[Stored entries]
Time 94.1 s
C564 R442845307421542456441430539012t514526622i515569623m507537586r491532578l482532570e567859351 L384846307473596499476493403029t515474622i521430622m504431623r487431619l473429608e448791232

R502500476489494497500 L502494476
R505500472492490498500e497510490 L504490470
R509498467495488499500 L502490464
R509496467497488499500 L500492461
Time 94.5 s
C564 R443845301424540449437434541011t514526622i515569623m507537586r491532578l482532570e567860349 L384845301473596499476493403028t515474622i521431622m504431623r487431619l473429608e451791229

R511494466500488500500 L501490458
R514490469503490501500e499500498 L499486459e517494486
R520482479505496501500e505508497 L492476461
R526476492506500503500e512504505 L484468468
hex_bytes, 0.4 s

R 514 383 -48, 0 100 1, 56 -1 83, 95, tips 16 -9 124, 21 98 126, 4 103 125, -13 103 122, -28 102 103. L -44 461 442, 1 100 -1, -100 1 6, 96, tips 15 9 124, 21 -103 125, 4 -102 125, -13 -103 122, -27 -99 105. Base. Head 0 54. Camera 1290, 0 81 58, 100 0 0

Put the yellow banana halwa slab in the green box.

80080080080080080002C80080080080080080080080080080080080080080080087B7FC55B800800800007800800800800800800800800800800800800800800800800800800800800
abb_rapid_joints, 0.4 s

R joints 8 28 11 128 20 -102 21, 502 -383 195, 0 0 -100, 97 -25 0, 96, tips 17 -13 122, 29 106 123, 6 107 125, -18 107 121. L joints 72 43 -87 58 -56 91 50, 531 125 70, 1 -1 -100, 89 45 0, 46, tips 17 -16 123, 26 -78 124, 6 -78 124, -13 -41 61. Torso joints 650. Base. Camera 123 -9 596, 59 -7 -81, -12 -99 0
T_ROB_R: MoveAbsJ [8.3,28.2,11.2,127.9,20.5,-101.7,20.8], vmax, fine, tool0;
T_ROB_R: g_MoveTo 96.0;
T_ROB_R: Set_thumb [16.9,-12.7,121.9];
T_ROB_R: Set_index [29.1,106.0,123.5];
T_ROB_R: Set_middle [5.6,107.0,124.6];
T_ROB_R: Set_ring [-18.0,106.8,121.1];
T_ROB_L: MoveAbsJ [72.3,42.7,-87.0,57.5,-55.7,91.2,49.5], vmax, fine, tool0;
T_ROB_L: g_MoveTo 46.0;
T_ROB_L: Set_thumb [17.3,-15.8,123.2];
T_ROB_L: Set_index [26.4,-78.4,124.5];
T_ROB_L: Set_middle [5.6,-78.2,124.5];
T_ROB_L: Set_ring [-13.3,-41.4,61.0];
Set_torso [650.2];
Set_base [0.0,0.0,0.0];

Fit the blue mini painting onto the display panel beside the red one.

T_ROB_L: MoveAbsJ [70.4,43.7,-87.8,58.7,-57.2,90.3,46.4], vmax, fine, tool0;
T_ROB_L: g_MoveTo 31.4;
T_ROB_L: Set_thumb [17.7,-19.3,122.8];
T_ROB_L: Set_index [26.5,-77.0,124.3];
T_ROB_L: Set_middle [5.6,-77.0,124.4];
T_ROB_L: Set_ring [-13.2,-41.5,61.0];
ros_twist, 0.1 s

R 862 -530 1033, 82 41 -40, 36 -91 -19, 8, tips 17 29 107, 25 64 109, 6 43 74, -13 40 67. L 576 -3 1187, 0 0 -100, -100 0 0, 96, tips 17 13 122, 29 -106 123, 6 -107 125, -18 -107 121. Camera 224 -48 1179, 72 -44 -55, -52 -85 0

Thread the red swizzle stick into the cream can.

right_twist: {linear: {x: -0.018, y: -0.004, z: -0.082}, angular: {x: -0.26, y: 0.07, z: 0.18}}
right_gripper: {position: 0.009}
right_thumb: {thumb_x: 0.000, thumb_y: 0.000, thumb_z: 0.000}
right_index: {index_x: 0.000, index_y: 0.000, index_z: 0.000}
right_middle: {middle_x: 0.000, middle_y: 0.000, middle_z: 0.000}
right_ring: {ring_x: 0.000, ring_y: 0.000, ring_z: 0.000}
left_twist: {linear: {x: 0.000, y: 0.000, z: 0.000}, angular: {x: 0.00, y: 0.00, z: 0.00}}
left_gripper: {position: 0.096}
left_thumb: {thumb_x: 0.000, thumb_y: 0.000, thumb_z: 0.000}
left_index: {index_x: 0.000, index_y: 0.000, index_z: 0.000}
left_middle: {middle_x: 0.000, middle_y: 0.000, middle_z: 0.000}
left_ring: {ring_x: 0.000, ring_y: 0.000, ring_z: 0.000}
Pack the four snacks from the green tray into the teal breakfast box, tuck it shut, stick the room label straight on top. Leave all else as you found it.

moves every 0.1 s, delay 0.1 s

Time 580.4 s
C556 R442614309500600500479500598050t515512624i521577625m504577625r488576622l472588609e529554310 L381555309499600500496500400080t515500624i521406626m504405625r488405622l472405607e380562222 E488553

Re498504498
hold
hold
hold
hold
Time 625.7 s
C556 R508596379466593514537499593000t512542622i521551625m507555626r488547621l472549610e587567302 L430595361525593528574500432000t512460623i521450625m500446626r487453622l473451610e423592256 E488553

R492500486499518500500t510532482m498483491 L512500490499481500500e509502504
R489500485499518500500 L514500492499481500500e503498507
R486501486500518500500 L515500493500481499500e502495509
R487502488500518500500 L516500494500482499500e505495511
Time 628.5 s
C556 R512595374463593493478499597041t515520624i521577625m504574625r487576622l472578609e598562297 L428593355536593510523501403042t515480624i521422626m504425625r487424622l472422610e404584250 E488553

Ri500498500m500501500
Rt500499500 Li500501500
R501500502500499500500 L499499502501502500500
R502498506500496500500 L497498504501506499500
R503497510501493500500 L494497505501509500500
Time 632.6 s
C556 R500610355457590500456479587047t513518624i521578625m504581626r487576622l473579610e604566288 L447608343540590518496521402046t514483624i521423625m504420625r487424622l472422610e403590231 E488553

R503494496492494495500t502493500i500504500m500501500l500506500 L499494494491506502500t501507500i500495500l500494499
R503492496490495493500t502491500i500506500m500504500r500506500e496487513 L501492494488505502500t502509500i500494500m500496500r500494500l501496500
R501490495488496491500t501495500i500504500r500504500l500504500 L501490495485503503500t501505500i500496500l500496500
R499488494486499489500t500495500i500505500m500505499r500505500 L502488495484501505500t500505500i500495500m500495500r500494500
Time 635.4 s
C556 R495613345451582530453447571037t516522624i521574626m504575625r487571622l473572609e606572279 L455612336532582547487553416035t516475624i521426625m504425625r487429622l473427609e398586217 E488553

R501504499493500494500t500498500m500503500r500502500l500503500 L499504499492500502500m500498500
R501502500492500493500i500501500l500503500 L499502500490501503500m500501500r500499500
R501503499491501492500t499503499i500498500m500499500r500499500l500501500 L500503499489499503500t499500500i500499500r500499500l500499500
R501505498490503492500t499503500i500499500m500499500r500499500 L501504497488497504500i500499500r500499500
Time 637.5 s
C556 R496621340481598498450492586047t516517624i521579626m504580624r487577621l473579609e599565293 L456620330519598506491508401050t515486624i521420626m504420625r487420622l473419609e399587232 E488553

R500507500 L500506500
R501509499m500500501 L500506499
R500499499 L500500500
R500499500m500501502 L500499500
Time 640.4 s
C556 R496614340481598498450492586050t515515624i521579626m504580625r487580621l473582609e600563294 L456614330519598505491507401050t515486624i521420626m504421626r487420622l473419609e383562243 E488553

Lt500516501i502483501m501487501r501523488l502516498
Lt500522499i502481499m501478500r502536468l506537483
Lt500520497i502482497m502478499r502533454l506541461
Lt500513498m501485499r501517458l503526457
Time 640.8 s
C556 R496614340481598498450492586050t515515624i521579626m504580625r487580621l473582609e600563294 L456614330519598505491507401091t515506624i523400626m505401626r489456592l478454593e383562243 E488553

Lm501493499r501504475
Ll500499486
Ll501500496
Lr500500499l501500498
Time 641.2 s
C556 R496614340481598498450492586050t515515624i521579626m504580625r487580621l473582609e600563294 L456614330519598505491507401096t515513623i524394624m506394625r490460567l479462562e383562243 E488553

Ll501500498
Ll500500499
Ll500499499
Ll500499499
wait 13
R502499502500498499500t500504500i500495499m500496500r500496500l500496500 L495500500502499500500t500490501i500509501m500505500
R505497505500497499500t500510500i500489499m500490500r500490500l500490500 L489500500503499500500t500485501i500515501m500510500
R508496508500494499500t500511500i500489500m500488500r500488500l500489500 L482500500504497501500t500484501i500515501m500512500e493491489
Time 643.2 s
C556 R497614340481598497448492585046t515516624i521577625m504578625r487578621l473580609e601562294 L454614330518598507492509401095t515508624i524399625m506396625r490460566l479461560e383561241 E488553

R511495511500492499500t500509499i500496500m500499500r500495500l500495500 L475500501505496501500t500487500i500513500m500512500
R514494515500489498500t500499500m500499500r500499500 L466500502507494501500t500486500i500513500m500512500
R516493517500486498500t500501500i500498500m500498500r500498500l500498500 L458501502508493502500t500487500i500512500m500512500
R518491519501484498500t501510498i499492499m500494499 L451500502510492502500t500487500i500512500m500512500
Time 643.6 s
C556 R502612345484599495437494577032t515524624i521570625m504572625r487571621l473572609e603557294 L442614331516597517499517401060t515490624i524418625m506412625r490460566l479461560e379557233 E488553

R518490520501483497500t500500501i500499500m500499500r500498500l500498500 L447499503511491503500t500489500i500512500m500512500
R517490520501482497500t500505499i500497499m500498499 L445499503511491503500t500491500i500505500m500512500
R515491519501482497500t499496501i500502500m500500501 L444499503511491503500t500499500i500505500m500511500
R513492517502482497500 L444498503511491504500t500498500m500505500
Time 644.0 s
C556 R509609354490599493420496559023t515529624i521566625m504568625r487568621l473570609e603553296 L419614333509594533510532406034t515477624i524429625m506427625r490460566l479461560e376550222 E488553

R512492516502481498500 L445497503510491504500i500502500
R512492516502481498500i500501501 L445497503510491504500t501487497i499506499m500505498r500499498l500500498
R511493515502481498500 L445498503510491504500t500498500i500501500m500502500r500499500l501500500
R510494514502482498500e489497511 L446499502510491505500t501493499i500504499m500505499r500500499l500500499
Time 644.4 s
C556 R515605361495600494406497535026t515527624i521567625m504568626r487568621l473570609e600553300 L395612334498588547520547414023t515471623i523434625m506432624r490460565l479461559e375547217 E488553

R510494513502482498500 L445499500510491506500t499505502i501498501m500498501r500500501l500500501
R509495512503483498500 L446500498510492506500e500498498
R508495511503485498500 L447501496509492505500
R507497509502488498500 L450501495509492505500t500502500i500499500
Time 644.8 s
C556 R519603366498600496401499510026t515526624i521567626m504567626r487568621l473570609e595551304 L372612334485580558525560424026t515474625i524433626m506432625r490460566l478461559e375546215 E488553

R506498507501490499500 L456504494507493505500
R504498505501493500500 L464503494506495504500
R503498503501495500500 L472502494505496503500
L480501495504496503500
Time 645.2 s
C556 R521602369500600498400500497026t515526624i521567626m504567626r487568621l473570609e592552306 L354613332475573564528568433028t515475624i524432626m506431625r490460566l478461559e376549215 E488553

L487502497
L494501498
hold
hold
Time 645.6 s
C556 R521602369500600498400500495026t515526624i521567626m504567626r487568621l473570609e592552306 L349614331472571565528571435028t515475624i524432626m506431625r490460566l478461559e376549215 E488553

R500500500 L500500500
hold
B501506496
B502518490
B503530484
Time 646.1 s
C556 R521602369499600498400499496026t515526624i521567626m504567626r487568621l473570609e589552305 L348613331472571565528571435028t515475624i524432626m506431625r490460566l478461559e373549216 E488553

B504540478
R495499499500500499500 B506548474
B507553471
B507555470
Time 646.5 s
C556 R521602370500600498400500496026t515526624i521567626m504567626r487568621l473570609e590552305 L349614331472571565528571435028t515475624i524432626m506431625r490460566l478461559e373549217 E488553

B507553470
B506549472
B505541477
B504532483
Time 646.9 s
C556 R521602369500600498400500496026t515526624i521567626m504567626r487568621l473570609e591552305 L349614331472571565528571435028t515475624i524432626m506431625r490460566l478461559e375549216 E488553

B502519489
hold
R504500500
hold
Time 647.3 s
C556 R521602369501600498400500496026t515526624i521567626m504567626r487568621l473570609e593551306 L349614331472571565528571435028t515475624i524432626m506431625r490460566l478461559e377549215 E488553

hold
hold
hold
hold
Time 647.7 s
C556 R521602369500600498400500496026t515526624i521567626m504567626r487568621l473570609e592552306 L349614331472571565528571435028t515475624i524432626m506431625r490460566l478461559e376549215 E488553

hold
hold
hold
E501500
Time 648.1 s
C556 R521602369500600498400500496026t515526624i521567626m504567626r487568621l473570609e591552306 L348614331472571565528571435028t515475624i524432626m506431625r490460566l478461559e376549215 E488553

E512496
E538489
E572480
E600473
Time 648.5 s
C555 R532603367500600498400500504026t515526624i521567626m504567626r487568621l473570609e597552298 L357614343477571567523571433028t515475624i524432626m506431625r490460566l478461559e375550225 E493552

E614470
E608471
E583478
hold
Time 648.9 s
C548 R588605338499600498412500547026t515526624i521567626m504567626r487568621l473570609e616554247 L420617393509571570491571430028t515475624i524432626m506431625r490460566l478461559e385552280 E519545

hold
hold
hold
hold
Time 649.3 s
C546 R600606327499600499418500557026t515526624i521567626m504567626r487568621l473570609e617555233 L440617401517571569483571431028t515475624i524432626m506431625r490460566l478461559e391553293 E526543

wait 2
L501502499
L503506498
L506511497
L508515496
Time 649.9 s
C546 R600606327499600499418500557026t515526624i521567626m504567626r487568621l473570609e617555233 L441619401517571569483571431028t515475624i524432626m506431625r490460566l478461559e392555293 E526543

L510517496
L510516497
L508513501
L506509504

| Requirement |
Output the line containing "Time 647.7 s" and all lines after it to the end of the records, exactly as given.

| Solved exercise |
Time 647.7 s
C556 R521602369500600498400500496026t515526624i521567626m504567626r487568621l473570609e592552306 L349614331472571565528571435028t515475624i524432626m506431625r490460566l478461559e376549215 E488553

hold
hold
hold
E501500
Time 648.1 s
C556 R521602369500600498400500496026t515526624i521567626m504567626r487568621l473570609e591552306 L348614331472571565528571435028t515475624i524432626m506431625r490460566l478461559e376549215 E488553

E512496
E538489
E572480
E600473
Time 648.5 s
C555 R532603367500600498400500504026t515526624i521567626m504567626r487568621l473570609e597552298 L357614343477571567523571433028t515475624i524432626m506431625r490460566l478461559e375550225 E493552

E614470
E608471
E583478
hold
Time 648.9 s
C548 R588605338499600498412500547026t515526624i521567626m504567626r487568621l473570609e616554247 L420617393509571570491571430028t515475624i524432626m506431625r490460566l478461559e385552280 E519545

hold
hold
hold
hold
Time 649.3 s
C546 R600606327499600499418500557026t515526624i521567626m504567626r487568621l473570609e617555233 L440617401517571569483571431028t515475624i524432626m506431625r490460566l478461559e391553293 E526543

wait 2
L501502499
L503506498
L506511497
L508515496
Time 649.9 s
C546 R600606327499600499418500557026t515526624i521567626m504567626r487568621l473570609e617555233 L441619401517571569483571431028t515475624i524432626m506431625r490460566l478461559e392555293 E526543

L510517496
L510516497
L508513501
L506509504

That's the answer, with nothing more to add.